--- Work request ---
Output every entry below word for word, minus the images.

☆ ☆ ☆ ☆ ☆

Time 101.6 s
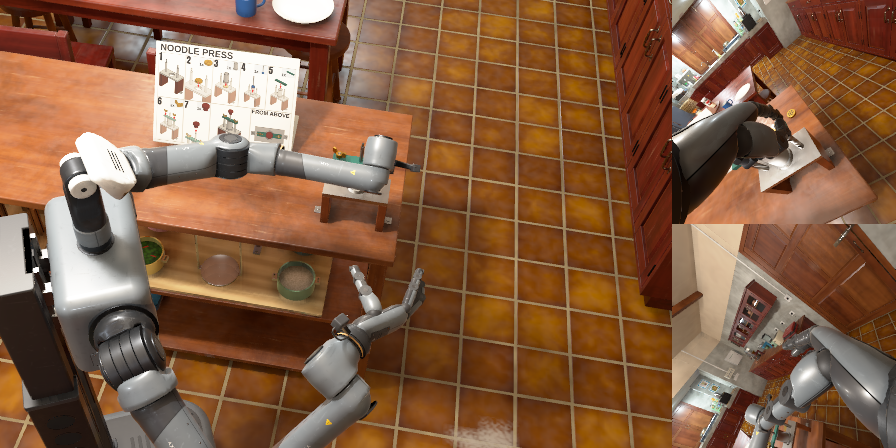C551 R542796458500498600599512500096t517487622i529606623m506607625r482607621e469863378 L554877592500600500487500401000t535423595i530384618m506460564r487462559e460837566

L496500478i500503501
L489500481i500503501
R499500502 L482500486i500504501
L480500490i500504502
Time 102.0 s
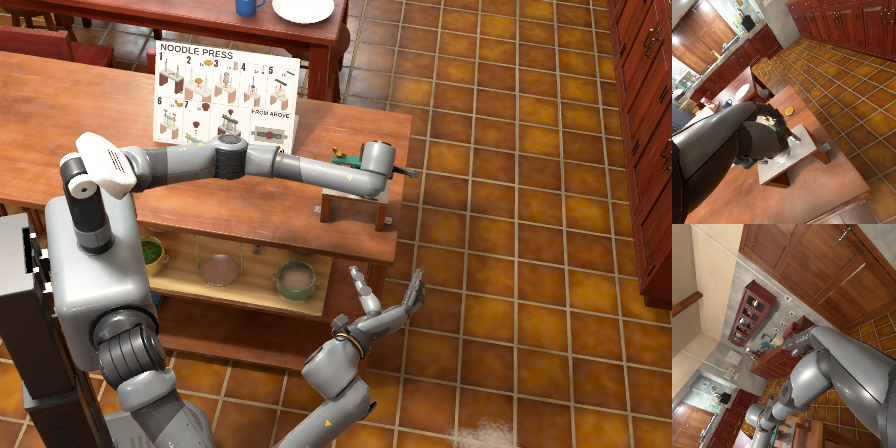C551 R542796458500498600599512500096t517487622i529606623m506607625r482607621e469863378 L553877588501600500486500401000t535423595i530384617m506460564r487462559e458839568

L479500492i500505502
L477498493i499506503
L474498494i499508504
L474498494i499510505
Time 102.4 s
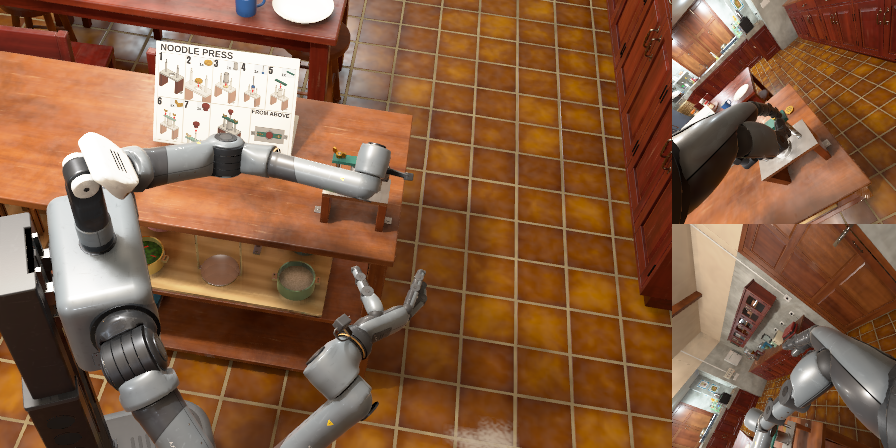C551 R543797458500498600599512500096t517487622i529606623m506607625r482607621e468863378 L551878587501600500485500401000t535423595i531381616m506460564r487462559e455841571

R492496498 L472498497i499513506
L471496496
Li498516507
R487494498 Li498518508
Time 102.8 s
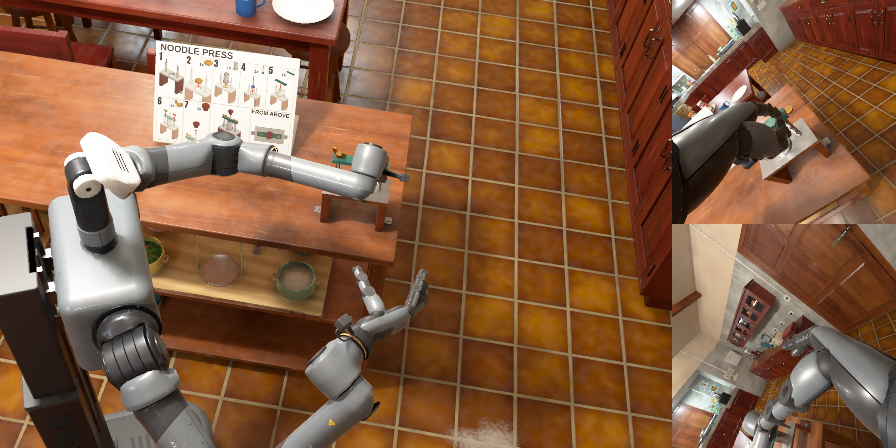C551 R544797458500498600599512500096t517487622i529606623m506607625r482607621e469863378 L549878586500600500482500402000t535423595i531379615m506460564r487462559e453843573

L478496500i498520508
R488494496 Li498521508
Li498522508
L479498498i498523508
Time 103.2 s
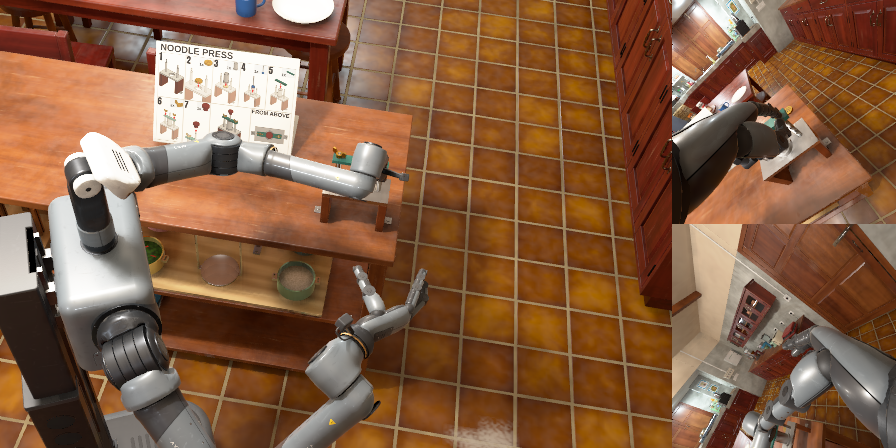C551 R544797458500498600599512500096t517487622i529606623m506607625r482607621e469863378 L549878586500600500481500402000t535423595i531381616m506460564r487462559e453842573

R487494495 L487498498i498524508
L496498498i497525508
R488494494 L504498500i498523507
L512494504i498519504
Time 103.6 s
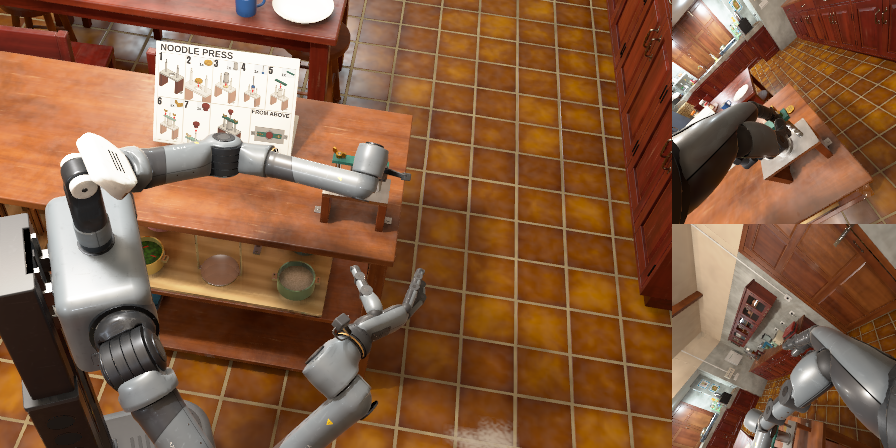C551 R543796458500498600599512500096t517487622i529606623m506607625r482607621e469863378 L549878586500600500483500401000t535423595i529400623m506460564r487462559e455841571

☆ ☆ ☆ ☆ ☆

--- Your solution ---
Time 101.6 s
C551 R542796458500498600599512500096t517487622i529606623m506607625r482607621e469863378 L554877592500600500487500401000t535423595i530384618m506460564r487462559e460837566

L496500478i500503501
L489500481i500503501
R499500502 L482500486i500504501
L480500490i500504502
Time 102.0 s
C551 R542796458500498600599512500096t517487622i529606623m506607625r482607621e469863378 L553877588501600500486500401000t535423595i530384617m506460564r487462559e458839568

L479500492i500505502
L477498493i499506503
L474498494i499508504
L474498494i499510505
Time 102.4 s
C551 R543797458500498600599512500096t517487622i529606623m506607625r482607621e468863378 L551878587501600500485500401000t535423595i531381616m506460564r487462559e455841571

R492496498 L472498497i499513506
L471496496
Li498516507
R487494498 Li498518508
Time 102.8 s
C551 R544797458500498600599512500096t517487622i529606623m506607625r482607621e469863378 L549878586500600500482500402000t535423595i531379615m506460564r487462559e453843573

L478496500i498520508
R488494496 Li498521508
Li498522508
L479498498i498523508
Time 103.2 s
C551 R544797458500498600599512500096t517487622i529606623m506607625r482607621e469863378 L549878586500600500481500402000t535423595i531381616m506460564r487462559e453842573

R487494495 L487498498i498524508
L496498498i497525508
R488494494 L504498500i498523507
L512494504i498519504
Time 103.6 s
C551 R543796458500498600599512500096t517487622i529606623m506607625r482607621e469863378 L549878586500600500483500401000t535423595i529400623m506460564r487462559e455841571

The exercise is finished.